Наверное, в ту секунду мой Советский Союз тогда для меня и распался. Поблекли портреты героев на стенах школьного класса, стерлись строчки гимна на обложке тетради, как-то сразу колючей и гадкой стала школьная форма, а притягательная мечта о скором торжестве науки и промышленности уступила место желанию собрать побольше фантиков от жевательной резинки. Потом по телевизору показывали парад, который советское руководство принимало, стоя на мавзолее. Диктор торжественно говорил про мощь и силу, а я смотрел на мавзолей, на этот то ли зиккурат, то ли ступенчатую пирамиду и видел перед глазами… Ну вы поняли.

Когда мы вернулись в Петербург, я невольно ждал какого-то иного человеческого подхода. Ведь, знаете же, есть мнение об особенной петербургской культуре, превосходящей нравы этих лимитчиков. А потом однажды прозвенел звонок на перемену, и 6А класс ХХ школы г. Санкт-Петербурга бросился бить худенького мальчика, у которого были проблемы с походкой и координацией движений из-за детской травмы. На следующий день в школу пришла заплаканная мама ребенка, вместе с учителями допрашивала весь класс, спрашивая, кто и как бил, ведь у мальчика разошлись швы после недавней операции. Но я был горд собой, ударить одноклассника ногой я тогда в общей свалке не успел, но потом на разборе ситуации никого не сдал и твердо повторял коллективную установку: не было ничего, тот урод сам упал, никто его не трогал.

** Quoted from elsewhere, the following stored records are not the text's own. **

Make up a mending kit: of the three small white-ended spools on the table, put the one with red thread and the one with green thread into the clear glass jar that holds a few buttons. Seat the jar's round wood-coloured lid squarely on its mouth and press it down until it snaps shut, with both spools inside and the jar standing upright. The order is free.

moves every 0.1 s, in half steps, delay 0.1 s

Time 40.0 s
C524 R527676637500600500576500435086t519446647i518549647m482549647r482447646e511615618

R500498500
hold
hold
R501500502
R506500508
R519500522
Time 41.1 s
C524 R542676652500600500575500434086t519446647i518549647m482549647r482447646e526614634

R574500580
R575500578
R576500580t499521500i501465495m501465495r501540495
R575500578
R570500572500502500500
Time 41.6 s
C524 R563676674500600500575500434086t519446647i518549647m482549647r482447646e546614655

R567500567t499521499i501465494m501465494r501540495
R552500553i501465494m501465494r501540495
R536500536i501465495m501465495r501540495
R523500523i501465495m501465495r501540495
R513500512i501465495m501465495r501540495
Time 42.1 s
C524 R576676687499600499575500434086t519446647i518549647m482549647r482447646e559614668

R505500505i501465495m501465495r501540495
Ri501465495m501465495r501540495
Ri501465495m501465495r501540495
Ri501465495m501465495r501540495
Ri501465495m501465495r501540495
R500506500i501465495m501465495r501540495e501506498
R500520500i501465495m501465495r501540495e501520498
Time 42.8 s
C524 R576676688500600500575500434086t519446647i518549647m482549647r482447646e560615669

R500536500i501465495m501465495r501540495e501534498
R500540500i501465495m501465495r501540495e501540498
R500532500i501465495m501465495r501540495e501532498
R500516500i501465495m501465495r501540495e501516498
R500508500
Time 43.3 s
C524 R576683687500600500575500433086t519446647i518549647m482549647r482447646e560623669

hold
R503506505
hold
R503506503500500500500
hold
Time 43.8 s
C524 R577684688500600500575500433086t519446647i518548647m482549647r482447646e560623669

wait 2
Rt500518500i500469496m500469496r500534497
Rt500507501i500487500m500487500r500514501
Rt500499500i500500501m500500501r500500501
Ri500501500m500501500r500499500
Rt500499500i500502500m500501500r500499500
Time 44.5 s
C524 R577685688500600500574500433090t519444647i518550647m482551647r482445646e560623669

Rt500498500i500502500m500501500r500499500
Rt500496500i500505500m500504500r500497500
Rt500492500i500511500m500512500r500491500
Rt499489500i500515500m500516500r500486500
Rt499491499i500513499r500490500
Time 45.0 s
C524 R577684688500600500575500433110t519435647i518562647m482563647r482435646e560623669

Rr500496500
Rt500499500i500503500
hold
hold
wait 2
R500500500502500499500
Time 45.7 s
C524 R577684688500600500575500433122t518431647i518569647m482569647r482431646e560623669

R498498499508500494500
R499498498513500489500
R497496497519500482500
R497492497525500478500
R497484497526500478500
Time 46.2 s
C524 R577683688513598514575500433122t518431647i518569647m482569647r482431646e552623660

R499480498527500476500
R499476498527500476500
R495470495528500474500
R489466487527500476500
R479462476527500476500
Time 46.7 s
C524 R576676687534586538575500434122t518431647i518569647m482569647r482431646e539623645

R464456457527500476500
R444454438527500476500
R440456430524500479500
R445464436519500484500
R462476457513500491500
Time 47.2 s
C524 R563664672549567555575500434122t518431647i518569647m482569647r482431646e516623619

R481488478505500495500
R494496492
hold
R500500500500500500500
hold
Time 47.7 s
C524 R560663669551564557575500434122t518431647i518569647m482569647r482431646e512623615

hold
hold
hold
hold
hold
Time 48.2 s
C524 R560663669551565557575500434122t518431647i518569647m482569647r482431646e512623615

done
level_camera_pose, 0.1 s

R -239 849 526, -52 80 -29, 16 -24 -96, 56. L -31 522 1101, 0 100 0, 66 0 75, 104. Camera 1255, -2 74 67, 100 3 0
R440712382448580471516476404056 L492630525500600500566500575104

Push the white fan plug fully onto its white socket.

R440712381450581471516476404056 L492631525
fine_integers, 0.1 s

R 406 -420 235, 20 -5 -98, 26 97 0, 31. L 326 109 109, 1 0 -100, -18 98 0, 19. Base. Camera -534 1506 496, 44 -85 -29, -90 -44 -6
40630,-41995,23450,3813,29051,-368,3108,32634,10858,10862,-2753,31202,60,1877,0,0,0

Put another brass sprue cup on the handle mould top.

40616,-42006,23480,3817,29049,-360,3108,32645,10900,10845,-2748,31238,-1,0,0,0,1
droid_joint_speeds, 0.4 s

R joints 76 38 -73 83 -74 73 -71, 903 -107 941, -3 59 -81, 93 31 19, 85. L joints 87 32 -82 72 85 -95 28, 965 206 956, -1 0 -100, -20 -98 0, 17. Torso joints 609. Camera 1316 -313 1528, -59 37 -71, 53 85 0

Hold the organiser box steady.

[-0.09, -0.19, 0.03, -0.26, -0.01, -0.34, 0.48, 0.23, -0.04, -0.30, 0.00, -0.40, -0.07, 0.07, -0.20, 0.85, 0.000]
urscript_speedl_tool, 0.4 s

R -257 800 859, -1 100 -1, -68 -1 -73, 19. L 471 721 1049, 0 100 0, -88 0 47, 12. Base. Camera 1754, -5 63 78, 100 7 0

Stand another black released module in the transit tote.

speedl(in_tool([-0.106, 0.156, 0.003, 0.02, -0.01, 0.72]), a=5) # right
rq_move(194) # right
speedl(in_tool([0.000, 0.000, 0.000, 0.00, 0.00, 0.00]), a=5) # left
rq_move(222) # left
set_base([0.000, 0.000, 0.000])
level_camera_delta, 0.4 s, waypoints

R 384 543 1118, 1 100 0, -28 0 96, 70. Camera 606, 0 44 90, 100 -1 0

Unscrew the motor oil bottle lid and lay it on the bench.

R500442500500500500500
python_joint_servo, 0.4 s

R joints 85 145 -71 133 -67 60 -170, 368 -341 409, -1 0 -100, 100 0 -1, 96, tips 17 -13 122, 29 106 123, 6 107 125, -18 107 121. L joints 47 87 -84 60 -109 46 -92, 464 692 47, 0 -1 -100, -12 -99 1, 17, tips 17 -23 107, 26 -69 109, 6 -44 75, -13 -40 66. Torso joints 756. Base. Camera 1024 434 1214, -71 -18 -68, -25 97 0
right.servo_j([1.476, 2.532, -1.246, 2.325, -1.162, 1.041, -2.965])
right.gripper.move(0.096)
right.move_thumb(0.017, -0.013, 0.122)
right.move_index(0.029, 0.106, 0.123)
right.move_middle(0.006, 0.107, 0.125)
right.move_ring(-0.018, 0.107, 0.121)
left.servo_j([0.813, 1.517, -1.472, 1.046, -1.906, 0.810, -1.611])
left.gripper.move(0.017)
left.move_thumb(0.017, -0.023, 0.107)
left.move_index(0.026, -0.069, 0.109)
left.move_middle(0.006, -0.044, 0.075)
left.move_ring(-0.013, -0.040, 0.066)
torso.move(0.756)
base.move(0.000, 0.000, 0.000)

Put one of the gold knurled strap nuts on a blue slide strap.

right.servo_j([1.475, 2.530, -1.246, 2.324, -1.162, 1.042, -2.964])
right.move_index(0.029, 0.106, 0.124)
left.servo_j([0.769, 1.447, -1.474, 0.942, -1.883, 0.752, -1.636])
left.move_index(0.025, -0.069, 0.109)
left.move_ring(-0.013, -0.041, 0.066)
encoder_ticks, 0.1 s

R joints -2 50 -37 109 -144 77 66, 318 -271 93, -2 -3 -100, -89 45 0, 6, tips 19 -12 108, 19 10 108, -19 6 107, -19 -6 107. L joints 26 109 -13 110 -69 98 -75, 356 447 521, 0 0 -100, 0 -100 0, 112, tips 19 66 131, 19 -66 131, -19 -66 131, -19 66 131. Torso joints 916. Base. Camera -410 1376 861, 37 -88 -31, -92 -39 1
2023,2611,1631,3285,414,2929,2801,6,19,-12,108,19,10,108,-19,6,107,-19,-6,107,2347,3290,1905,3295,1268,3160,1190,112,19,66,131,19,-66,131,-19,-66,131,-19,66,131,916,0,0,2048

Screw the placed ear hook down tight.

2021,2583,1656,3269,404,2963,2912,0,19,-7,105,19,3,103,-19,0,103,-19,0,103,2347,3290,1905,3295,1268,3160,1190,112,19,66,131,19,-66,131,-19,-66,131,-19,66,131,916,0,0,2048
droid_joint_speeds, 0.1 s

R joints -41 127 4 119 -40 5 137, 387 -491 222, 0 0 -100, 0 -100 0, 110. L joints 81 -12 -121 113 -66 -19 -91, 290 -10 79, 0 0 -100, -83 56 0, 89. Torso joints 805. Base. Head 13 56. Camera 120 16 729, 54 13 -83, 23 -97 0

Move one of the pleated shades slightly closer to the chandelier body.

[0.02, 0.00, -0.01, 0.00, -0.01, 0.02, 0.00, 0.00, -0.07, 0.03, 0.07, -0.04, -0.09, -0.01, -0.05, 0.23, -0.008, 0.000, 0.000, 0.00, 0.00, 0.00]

И поэтому каждый раз в нынешнем Петербурге, когда я встречаю какое-то хамство или агрессию, я думаю о том, какой редкостью это стало. Здравствуйте. Благодарю. Извините, пожалуйста. Я вас внимательно слушаю. Европейский сервис в кафе и ресторанах, «извинительные» моргания аварийкой в пробках, «приносим извинения за неудобство» на заграждениях и обязательное «добрый день» в магазинах. Не знаю, что снова приучило нас быть вежливыми. Тотальное ли право сильного в 90-е, когда вчерашний любитель нахамить мог получить перо в бок, а то и пулю в голову, массовые ли поездки в Европу и первоначальный шок от того, как в жизни все может быть вежливо и удобно, извечная русская страсть к заимствованию всего нового, а быть вежливым и аристократически утонченным — это же так модно, так актуально и так свежо. Пусть это лишь жалкое подобие того же 1913 года. Да даже выбор Путина в 2000 году, ведь на фоне советского вечно пьяного хамовитого дурака Ельцина человек, умевший держать в себе эмоции и способный говорить, не переводя с матерного на русский, казался людям не просто защитником от террористов, а еще и эдаким интеллигентом. Даже вызывающие ныне недовольный общественный гул новости про то, что кого-то где-то перед кем-то силой или решением суда заставили извиняться, это такой прогресс по сравнению с теми временами, когда извинение считалось чуть ли не крайней формой самоуничижения, а достоинством чтились наглость, напыщенность и умение переорать собеседника в споре. Русские снова воспринимают вежливость как обязательный элемент культуры. А это значит, что рано или поздно, но наша культура будет действительно великой. Спасибо и извините. Доброго вам дня.